Science will continue to challenge comforting beliefs; this is the price of our reason. We must pay this price to remain competitive in a material world based on science and technology. For example, only the U.S., of all developed countries, has more than half of its citizens who denounce evolution with all of its scientific support, but more than half who believe in extra-terrestrials and E.S.P., even though no scientific evidence supports these notions. The U.S. cannot afford such parochialism in today’s world economy based on science and technology. The Church once denied Galileo’s discoveries and affirmed the false claim in Genesis that the sun moves around the earth. Do we now return to pre-Darwinian views that earth was created only 6000 years ago and fossils of long extinct animals and plants are not real, but are God’s test of our faith?

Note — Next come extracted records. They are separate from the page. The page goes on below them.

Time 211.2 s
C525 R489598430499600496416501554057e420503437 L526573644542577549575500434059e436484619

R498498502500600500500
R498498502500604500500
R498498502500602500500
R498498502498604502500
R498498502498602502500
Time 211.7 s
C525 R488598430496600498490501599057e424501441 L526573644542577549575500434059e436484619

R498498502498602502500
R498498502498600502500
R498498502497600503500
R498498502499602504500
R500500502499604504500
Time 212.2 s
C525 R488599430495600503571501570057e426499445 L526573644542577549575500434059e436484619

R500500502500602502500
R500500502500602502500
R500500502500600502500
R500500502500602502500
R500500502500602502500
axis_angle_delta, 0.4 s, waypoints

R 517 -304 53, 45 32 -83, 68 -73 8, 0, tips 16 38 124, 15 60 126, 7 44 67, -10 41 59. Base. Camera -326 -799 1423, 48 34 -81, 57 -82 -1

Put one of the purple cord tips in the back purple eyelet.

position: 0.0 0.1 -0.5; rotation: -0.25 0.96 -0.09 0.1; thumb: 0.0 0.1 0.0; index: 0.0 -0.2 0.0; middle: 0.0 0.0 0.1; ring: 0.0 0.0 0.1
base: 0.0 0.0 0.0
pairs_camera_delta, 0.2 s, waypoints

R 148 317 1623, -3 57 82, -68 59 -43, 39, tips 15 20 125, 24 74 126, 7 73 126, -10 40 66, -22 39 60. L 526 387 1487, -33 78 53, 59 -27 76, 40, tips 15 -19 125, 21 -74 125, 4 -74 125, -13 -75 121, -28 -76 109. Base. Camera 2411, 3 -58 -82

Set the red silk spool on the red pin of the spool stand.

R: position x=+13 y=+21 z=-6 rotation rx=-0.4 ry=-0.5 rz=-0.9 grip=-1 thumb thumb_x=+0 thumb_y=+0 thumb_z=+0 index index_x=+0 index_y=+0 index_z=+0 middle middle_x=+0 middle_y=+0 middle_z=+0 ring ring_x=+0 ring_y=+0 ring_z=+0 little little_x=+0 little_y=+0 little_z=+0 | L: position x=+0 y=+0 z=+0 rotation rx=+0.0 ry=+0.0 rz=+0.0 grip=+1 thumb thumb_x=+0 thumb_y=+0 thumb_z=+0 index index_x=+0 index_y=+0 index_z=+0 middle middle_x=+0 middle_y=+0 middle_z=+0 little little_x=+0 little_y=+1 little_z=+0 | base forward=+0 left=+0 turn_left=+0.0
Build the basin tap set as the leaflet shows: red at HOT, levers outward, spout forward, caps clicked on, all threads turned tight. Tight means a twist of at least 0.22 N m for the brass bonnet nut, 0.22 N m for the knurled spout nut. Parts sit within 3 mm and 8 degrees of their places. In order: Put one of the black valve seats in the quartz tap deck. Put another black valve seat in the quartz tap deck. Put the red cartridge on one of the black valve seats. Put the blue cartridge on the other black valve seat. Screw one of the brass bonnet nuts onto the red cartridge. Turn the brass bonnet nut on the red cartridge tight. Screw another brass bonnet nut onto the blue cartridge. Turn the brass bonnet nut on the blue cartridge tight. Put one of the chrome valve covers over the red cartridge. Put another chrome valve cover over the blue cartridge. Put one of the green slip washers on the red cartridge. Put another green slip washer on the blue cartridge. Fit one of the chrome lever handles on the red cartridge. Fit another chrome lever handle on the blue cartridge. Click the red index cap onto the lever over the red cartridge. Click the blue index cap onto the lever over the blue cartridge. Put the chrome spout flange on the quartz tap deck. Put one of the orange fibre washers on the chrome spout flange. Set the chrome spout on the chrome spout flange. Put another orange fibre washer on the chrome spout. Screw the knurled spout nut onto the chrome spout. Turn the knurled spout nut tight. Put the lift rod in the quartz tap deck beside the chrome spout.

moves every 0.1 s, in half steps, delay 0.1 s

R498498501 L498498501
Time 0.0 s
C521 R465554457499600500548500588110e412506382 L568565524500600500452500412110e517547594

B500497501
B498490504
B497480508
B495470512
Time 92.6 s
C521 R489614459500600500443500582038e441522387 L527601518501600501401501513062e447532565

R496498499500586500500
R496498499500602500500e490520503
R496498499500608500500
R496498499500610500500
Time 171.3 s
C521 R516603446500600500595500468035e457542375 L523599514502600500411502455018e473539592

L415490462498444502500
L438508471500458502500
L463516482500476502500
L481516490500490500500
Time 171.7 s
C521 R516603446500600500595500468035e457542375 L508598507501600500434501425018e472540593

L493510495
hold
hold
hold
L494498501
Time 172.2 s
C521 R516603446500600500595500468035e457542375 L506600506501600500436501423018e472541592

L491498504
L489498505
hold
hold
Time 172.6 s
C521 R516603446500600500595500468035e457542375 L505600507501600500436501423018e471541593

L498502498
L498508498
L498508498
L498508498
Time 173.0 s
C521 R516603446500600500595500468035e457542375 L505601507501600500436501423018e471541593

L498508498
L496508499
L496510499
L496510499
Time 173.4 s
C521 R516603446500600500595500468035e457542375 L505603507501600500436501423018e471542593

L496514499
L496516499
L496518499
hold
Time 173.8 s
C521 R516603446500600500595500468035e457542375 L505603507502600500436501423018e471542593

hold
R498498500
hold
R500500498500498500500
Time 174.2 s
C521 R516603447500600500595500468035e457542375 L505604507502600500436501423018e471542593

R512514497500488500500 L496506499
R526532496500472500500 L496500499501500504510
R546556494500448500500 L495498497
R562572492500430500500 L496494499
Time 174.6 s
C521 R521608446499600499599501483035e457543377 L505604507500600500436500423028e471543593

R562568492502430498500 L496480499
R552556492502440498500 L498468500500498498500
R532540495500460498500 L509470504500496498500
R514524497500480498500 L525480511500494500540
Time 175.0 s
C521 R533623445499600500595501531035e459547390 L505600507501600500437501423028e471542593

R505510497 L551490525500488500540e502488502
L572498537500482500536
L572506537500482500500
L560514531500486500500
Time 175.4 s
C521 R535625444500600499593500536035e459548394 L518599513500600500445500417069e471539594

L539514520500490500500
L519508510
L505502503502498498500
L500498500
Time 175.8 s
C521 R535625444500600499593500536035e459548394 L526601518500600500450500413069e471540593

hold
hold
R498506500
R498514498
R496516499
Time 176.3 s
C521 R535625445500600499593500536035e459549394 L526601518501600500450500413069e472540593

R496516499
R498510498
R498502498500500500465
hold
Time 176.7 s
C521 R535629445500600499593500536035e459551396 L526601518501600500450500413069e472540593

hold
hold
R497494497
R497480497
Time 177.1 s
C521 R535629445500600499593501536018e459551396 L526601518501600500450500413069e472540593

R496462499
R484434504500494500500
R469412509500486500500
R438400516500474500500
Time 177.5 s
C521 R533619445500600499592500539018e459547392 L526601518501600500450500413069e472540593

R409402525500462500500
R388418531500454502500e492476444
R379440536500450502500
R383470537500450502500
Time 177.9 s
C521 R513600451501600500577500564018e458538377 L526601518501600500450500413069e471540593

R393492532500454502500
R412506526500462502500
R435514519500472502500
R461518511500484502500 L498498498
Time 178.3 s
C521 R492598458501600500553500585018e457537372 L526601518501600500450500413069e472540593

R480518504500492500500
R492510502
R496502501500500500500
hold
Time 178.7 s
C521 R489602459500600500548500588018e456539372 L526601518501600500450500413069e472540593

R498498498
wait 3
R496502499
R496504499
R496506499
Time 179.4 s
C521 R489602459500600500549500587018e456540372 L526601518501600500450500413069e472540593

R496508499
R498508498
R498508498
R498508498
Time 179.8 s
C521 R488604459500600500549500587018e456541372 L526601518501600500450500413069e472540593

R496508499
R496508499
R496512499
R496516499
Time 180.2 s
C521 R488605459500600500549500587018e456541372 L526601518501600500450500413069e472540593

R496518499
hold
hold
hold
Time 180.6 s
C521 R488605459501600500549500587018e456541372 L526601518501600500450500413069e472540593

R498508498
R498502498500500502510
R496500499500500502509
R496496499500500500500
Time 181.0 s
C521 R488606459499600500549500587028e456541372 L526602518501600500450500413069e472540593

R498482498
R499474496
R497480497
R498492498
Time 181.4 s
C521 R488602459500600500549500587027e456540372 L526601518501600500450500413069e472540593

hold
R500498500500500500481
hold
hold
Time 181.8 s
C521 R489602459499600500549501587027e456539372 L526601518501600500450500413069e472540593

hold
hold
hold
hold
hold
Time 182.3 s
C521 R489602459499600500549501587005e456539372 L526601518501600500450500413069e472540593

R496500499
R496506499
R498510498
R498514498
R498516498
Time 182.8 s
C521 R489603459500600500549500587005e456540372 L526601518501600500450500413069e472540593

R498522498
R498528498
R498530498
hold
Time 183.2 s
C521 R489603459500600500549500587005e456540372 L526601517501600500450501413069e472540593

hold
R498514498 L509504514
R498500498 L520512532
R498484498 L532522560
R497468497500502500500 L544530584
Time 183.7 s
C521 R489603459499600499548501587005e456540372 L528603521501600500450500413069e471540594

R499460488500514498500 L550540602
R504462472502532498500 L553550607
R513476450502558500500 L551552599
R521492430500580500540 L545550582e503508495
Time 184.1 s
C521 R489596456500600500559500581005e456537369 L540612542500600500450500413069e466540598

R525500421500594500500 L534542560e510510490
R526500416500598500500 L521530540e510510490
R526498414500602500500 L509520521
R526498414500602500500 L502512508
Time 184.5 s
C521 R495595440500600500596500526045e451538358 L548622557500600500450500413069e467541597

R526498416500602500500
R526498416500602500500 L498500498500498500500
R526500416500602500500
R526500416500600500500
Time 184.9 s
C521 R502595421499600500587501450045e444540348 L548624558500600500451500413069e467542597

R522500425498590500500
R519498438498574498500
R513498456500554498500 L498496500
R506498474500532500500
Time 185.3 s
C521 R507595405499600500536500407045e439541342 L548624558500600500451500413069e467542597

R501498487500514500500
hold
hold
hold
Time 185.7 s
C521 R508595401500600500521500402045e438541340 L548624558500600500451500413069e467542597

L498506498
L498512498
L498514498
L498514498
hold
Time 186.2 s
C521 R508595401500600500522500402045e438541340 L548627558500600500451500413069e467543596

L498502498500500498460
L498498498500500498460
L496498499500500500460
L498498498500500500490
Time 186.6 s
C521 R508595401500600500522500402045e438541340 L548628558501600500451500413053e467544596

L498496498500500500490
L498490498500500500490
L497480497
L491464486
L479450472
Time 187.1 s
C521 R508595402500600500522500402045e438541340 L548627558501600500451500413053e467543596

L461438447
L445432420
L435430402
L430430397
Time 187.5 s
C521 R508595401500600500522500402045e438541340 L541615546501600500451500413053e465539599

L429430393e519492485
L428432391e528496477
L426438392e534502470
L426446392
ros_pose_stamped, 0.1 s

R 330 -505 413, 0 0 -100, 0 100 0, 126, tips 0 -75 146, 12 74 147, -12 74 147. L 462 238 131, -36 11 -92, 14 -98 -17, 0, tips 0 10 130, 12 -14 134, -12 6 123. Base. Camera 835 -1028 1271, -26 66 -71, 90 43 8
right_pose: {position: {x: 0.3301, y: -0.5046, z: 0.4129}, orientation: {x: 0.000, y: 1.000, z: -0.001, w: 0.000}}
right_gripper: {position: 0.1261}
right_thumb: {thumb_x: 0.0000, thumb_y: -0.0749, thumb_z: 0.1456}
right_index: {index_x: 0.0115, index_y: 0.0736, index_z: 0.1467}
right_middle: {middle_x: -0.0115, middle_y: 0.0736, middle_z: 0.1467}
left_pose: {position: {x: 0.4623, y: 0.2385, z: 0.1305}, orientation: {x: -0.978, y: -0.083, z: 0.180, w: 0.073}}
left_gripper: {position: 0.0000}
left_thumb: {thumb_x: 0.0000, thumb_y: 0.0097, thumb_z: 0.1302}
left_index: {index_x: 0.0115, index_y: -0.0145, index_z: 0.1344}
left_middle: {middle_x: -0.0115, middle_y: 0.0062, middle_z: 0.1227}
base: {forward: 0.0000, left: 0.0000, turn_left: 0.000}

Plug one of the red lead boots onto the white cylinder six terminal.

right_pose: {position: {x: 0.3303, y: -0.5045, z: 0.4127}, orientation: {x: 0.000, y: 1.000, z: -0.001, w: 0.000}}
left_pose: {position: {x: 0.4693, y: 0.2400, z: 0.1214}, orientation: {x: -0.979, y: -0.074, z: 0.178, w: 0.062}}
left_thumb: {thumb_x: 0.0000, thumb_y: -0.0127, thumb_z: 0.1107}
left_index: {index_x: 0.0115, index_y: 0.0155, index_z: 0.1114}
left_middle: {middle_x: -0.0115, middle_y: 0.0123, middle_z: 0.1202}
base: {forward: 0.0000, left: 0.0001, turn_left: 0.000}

There will always be a place for God in peoples’ lives, because there are ultimate questions that science cannot answer, e.g., how did the “big-bang” creation of the universe get its start? However, to search for all answers to our existence using faith alone is an abdication of human intelligence. Prior to Cardinal Schönborn’s statement, the only religious caveat placed on Catholics in regard to evolution was that at some point God nfused our ancestors with an immortal soul, a metaphysical entity that science cannot measure and therefore, must be accepted on faith.
Gary Belovsky is a professor of biological sciences and Gillen Director of the Environmental Research Center at the University of Notre Dame.